Started bycandide <candide@free.invalid>
First post2012-01-03 12:14 +0100
Last post2012-01-03 13:59 +0200
Articles 7 — 3 participants

Back to article view | Back to comp.lang.python


Contents

  Regular expression : non capturing groups are faster ? candide <candide@free.invalid> - 2012-01-03 12:14 +0100
    Re: Regular expression : non capturing groups are faster ? Devin Jeanpierre <jeanpierreda@gmail.com> - 2012-01-03 06:56 -0500
      Re: Regular expression : non capturing groups are faster ? candide <candide@free.invalid> - 2012-01-03 15:50 +0100
        Re: Regular expression : non capturing groups are faster ? Devin Jeanpierre <jeanpierreda@gmail.com> - 2012-01-03 14:31 -0500
        Re: Regular expression : non capturing groups are faster ? "Octavian Rasnita" <orasnita@gmail.com> - 2012-01-03 22:07 +0200
        Re: Regular expression : non capturing groups are faster ? Devin Jeanpierre <jeanpierreda@gmail.com> - 2012-01-03 15:38 -0500
    Re: Regular expression : non capturing groups are faster ? "Octavian Rasnita" <orasnita@gmail.com> - 2012-01-03 13:59 +0200

#18392 — Regular expression : non capturing groups are faster ?

Fromcandide <candide@free.invalid>
Date2012-01-03 12:14 +0100
SubjectRegular expression : non capturing groups are faster ?
Message-ID<4f02e31c$0$15724$426a74cc@news.free.fr>
Excerpt from the Regular Expression HOWTO 
(http://docs.python.org/howto/regex.html#non-capturing-and-named-groups) :


-----------------------------------------------
It should be mentioned that there’s no performance difference in 
searching between capturing and non-capturing groups; neither form is 
any faster than the other.
-----------------------------------------------


Now from the Perl Regular Expression tutorial 
(http://perldoc.perl.org/perlretut.html#Non-capturing-groupings) :


-----------------------------------------------
Because there is no extraction, non-capturing groupings are faster than 
capturing groupings.
-----------------------------------------------


The second assertion sounds more likely. It seems very odd that Python 
and Perl implementations are divergent on this point. Any opinion ?

[toc] | [next] | [standalone]


#18396

FromDevin Jeanpierre <jeanpierreda@gmail.com>
Date2012-01-03 06:56 -0500
Message-ID<mailman.4346.1325591848.27778.python-list@python.org>
In reply to#18392
> The second assertion sounds more likely.
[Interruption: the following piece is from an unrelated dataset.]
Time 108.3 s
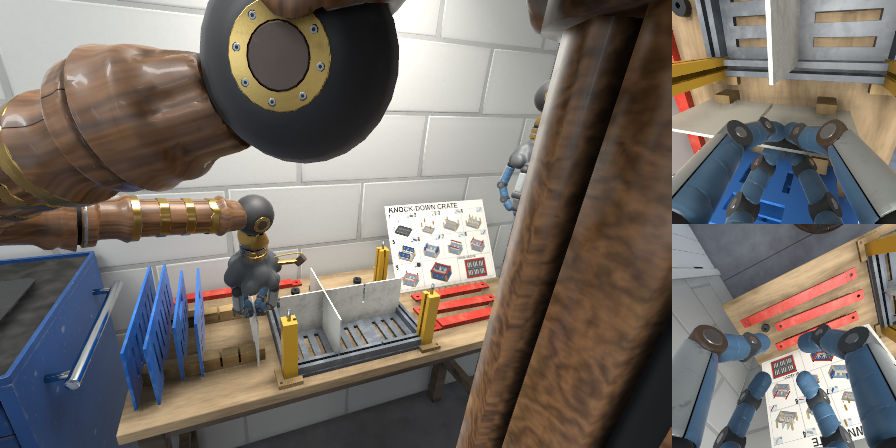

It seems very odd that Python and
> Perl implementations are divergent on this point. Any opinion ?

The Python documentation oversimplifies. What it means to say is that
while one might expect capturing matches to do extra work proportional
to the capture, they do not. They don't do anything other than mark
down where to extract submatches, and the extra work done is pretty
much negligible. (That is, the work done for submatch extraction is a
polynomial (looks like quadratic) in the number of capturing groups
(which is very small almost always), with a small coefficient).
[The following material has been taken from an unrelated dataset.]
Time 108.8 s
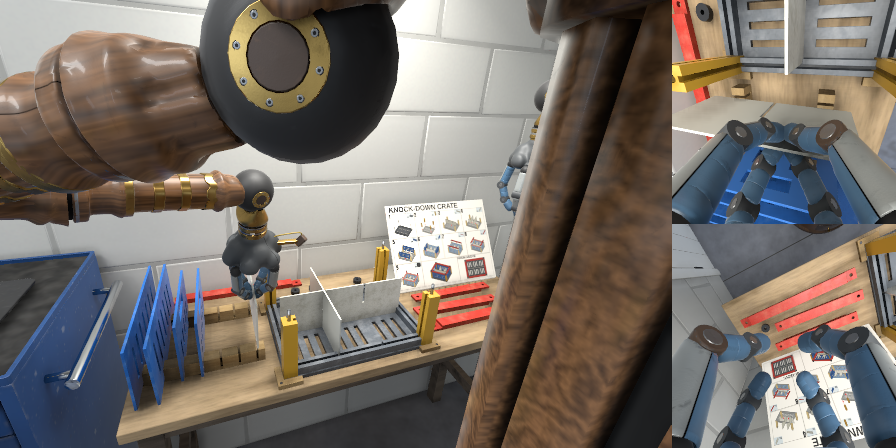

The Perl documentation is technically correct, but if the HOWTO said
it, it would give the wrong impression. You shouldn't care about
capturing vs noncapturing except with regards to how it interferes
with your group numbering scheme.

-- Devin

On Tue, Jan 3, 2012 at 6:14 AM, candide <candide@free.invalid> wrote:
> Excerpt from the Regular Expression HOWTO
> (http://docs.python.org/howto/regex.html#non-capturing-and-named-groups) :
>
>
> -----------------------------------------------
> It should be mentioned that there’s no performance difference in searching
> between capturing and non-capturing groups; neither form is any faster than
> the other.
> -----------------------------------------------
>
>
> Now from the Perl Regular Expression tutorial
> (http://perldoc.perl.org/perlretut.html#Non-capturing-groupings) :
>
>
> -----------------------------------------------
> Because there is no extraction, non-capturing groupings are faster than
> capturing groupings.
> -----------------------------------------------
>
>
> The second assertion sounds more likely. It seems very odd that Python and
> Perl implementations are divergent on this point. Any opinion ?
>
>
> --
> http://mail.python.org/mailman/listinfo/python-list

[toc] | [prev] | [next] | [standalone]


#18411

Fromcandide <candide@free.invalid>
Date2012-01-03 15:50 +0100
Message-ID<4f0315c6$0$10967$426a74cc@news.free.fr>
In reply to#18396
Le 03/01/2012 12:56, Devin Jeanpierre a écrit :
>> The second assertion sounds more likely. It seems very odd that Python and
>> Perl implementations are divergent on this point. Any opinion ?
>
> The Python documentation oversimplifies.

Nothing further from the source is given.